MSF Blogs: The Flying Creatures I Sleep With

In the field, MSF staff memebers often find themselves face-to-face with wildlife. Dr. Chris Bird blogs about field life from the hospital in Kimbi Lulenge health zone.

DRC 2011 © Frank Rammeloo/MSF

Lulimba Hospital, in the Kimbi Lulenge health zone in South Kivu.


Dr. Chris Bird

Chris Bird, a former Reuters and Guardian reporter, put down his notepad and left more than 10 years of news reporting to study medicine with the intention of returning to the front lines where he can be hands-on saving lives and alleviating the kind of suffering he once wrote about.

Dr. Bird left for his first assignment in October as an aid worker with Doctors Without Borders/Médecins Sans Frontières (MSF) and blogs from the hospital in Kimbi Lulenge health zone in Lulimba, a small town in South Kivu, in the Democratic Republic of Congo (DRC). South Kivu is a hotbed of violence where civilians bear the brunt of the conflict leaving them often displaced and vulnerable to disease, malnutrition, and war-related injuries. Dr. Bird works in a hospital that provides free primary and secondary health care.

Read his previous blog post here.

We’ve taken over a compound from another aid agency as a temporary MSF base. “Compound,” however, is probably too grand a term for the small single-story building of mud, riddled with termite holes, its bare wooden beams roofed with corrugated iron and surrounded by a flimsy stockade of bamboo.

The strong smell of ammonia pervades the building as it hosts a thriving colony of bats. They’re quiet during the day but, as I turn in, they start to scratch, screech, and shuffle about after returning from sorties to feast on the copious and diverse clouds of insects that race like electrons around the bare bulbs run by a noisy diesel generator at night.

Having learned of a possible association between bats and the dreaded viral hemorrhagic fever, Ebola, I was not happy to find two of them, wings folded, clinging upside down to the mosquito net over my bed.

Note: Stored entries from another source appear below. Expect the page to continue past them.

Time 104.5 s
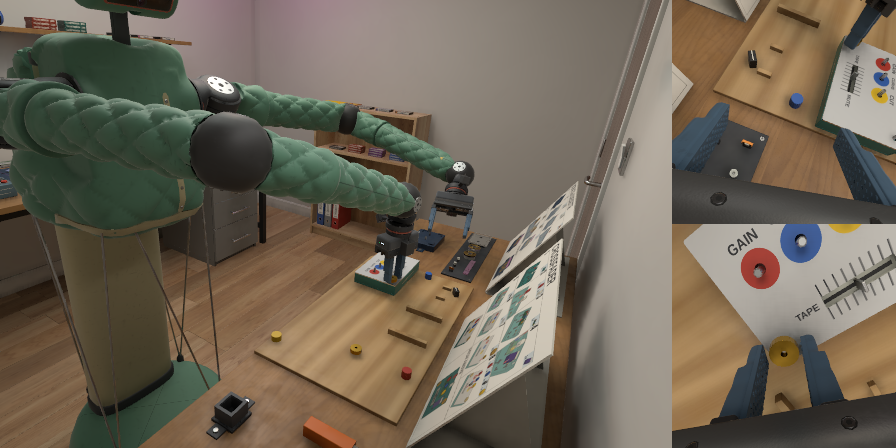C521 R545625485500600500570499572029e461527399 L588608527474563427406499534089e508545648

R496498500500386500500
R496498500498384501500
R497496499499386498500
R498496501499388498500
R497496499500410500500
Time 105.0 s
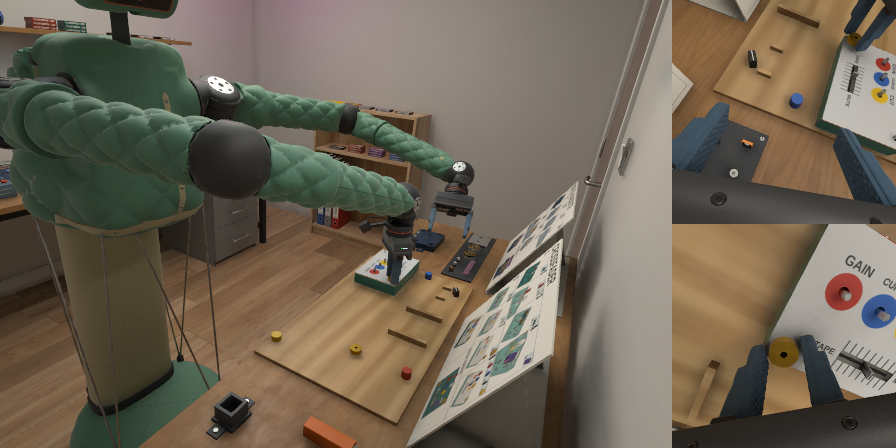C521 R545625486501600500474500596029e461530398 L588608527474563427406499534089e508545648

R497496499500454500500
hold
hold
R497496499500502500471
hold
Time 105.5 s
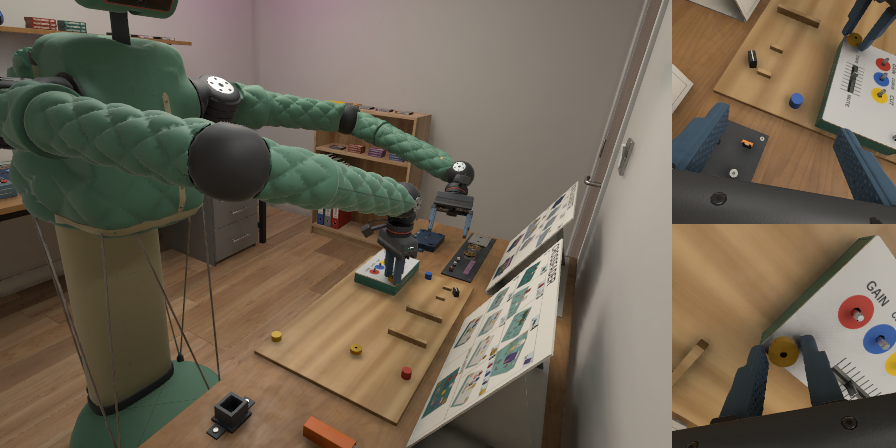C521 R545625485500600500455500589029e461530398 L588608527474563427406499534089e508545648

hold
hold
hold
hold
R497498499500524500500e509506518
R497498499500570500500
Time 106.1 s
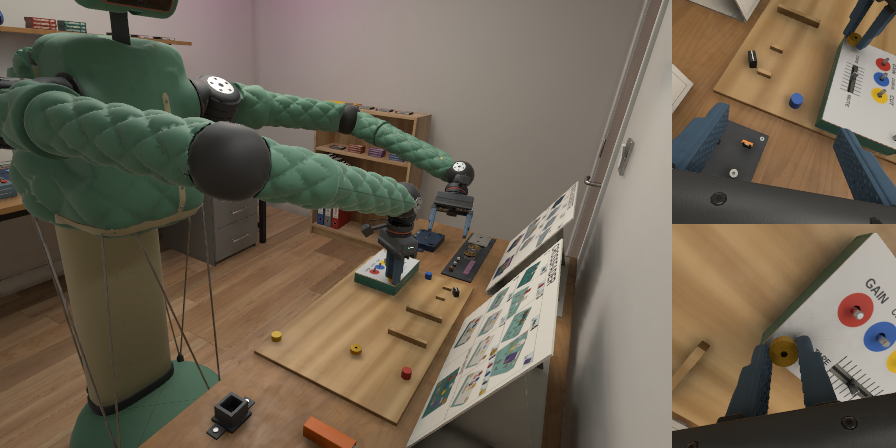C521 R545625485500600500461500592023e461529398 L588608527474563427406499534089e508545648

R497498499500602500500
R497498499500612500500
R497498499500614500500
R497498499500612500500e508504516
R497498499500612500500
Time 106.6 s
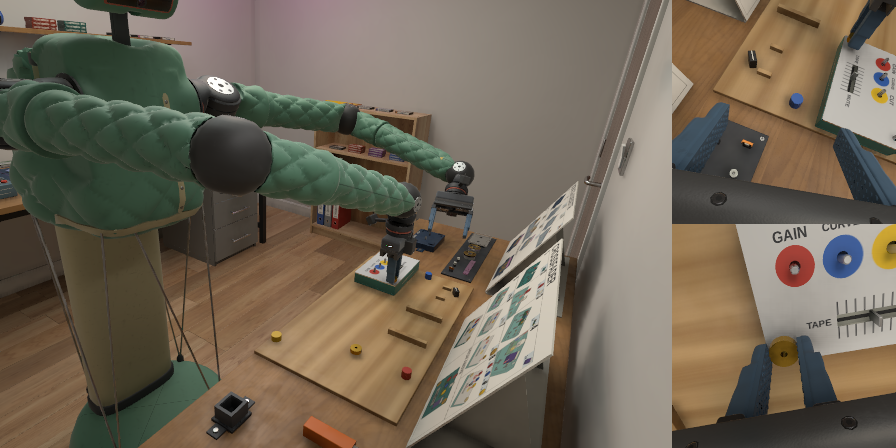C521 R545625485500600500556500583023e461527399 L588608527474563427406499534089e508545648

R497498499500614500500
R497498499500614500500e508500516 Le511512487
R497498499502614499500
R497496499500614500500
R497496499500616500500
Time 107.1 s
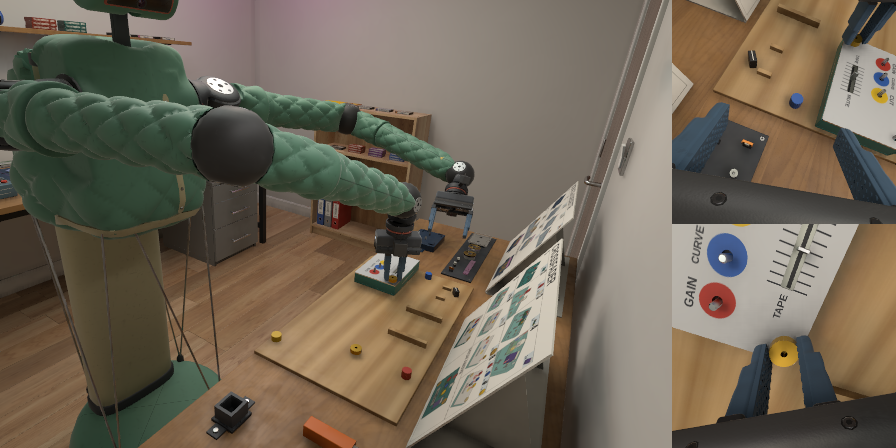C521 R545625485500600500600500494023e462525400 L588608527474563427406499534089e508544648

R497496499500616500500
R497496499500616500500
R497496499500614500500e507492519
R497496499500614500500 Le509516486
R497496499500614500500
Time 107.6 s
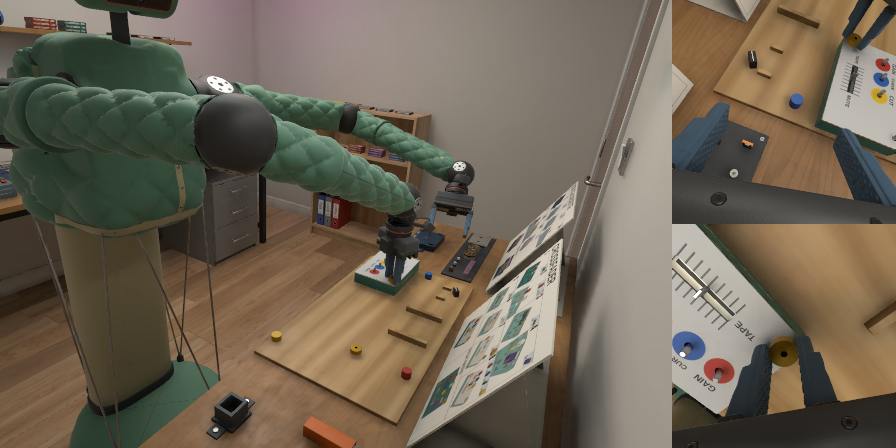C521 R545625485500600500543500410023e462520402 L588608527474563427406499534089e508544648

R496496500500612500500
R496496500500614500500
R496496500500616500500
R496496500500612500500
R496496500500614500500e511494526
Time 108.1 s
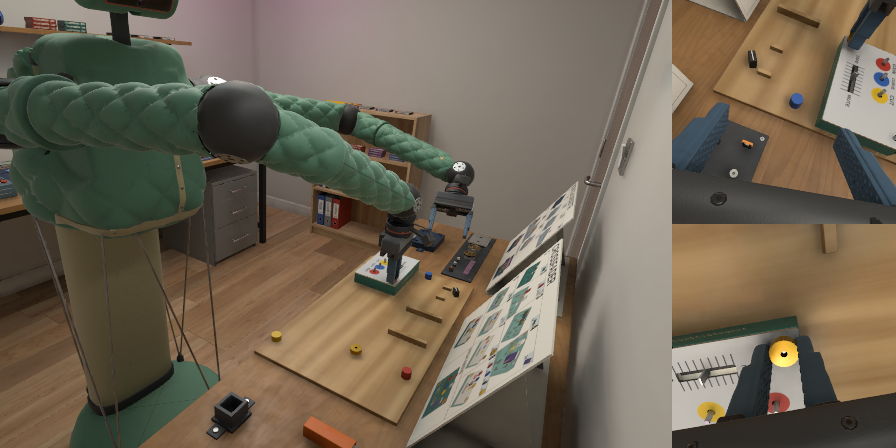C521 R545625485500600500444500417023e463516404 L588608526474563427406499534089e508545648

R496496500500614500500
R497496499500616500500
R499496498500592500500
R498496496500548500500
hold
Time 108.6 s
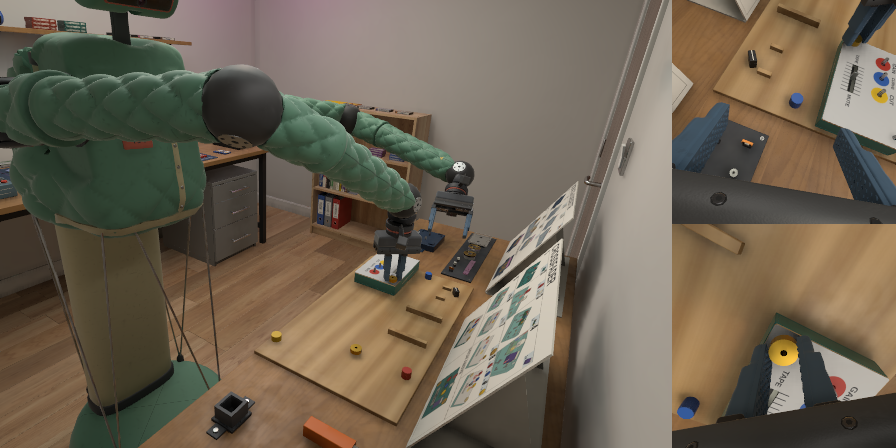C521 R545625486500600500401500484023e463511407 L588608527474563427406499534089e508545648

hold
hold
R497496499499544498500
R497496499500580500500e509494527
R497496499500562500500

The net is often covered with tiny black pellets each morning—bat poo.

One night there was a scrabbling sound close to my head. I turned on my head torch, expecting to find a bat or one of the many rats that also plague the compound—I saw two of them swimming in our latrine—but instead found a grasshopper half the size of my hand trying to climb into bed with me.

We also cohabitate with: even larger moths, as fabulously colored as the cotton scarves worn by the women; flying ants or their military relations that march in neat columns from one end of the compound to the other; the malaria-bearing mosquito; large, agile cockroaches that like to charge you as you squat in the latrine; centipedes with impossible numbers of legs; frogs that make the noise of an old fridge; and the odd praying mantis—one landed on my shoulder as I read a book in the compound’s courtyard.

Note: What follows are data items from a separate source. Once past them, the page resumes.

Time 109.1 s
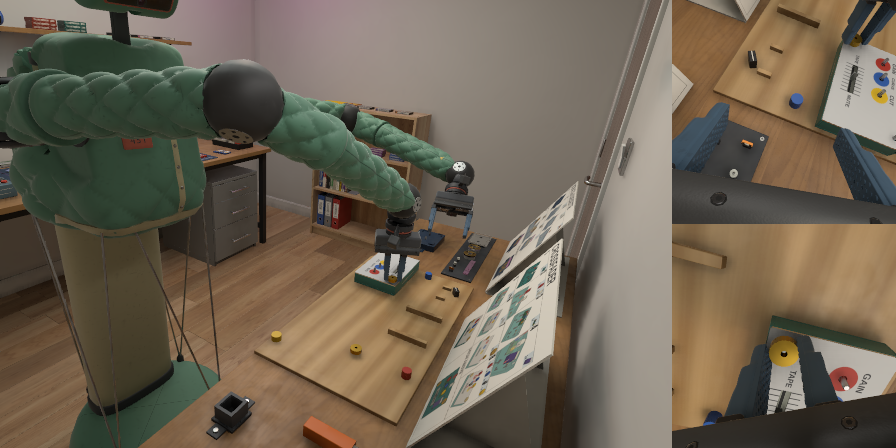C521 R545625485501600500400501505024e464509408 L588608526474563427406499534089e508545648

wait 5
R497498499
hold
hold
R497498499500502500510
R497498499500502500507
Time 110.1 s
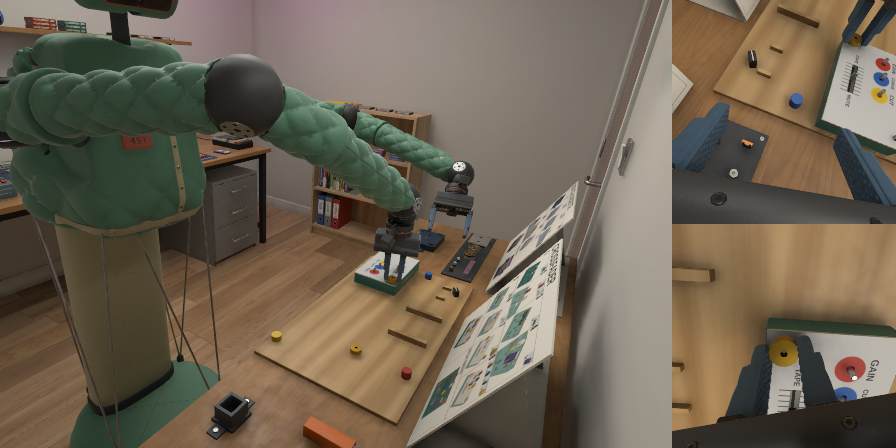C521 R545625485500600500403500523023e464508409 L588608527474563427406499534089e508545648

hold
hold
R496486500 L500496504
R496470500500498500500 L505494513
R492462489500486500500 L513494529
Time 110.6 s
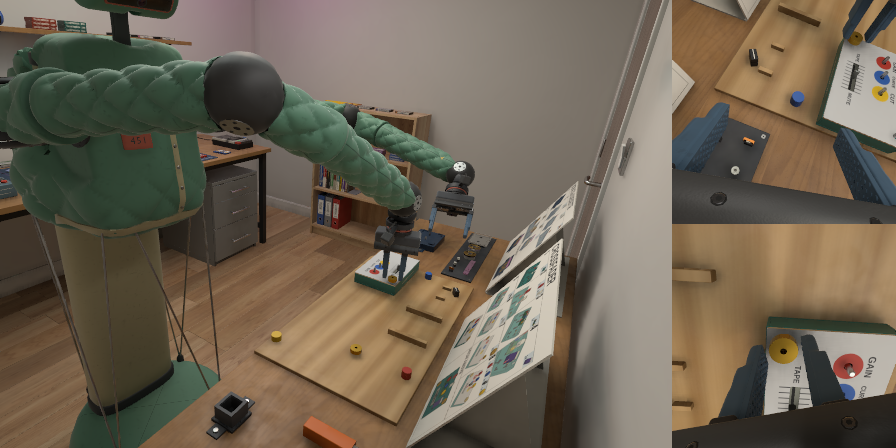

There are a couple of tabby cats who we’ve allowed to stay on in a rather lame attempt at pest control but they look frankly exhausted and not enthused by the task we’ve given them. A wild monkey was spotted near the compound but years of war and the resulting hungry population means there is not a lot else in the way of wildlife.

The best part of the day is a shower. Water is heated up on charcoal braziers in large, dented aluminum pans and I’m rationed a third of a bucket of hot water, topped up with rainwater collected from the roof (all our water is either collected from the roof or from a pump near a river close to the hospital and filtered). I take my bucket to a rectangle of space the size of a telephone box partitioned with plastic sheeting and soap up next to a papaya tree under an open sky.

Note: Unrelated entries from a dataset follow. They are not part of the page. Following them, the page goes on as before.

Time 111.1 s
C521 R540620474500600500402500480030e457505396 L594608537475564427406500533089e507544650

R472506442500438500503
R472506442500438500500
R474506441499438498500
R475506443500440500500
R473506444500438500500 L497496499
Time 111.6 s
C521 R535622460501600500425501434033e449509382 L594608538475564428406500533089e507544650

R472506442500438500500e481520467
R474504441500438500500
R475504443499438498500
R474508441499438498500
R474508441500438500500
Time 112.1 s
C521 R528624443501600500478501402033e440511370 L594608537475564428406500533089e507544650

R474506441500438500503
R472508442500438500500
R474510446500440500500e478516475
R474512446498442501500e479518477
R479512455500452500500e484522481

Food has so far been a valiant attempt to vary the diet of rice, pasta, beans, and “foufou,” dough made of cassava flour that has poor nutritional value, but is a staple of the people’s diet. The fridge for the cold chain medicines, including anti-venom for snakebite, arrived last week and we’ve commandeered a small corner to keep a few bottles of soft drinks cold. My other luxury is a cup of coffee made each morning with an Italian espresso maker I brought out with me, heated over the charcoal brazier.

Congo’s rickety communications contribute most to the feeling of remoteness. When I worked as a reporter, I started without satellite technology and remember a group of telephone operators were the guests of honor at a journalist’s party in Tbilisi, capital of the former Soviet republic of Georgia. Things have moved on and handheld satellite phones have replaced the 25 kilogram (about 55 pound) trunk with antenna that I first used in the 1990s. However, satellite technology is expensive so instead, I’ve bought a local SIM card for an old mobile phone to try and keep in touch back home.

Mobiles have revolutionized communications in Africa, leapfrogging the need for expensive communications infrastructure, and are now used to transfer money and to remind patients living with HIV to take their antiretroviral medication as well as for texts and calls. So when I receive a text in Lulimba from my family in the UK, asking, “Can you stand under the mango tree?” I head for a slightly elevated corner of the MSF compound and wait in the dark shade of the tree hoping that my family doesn’t have to dial more than 10 times to get through and that the quality of the line will be slightly better than the roar of ocean you get when you put a shell to your ear.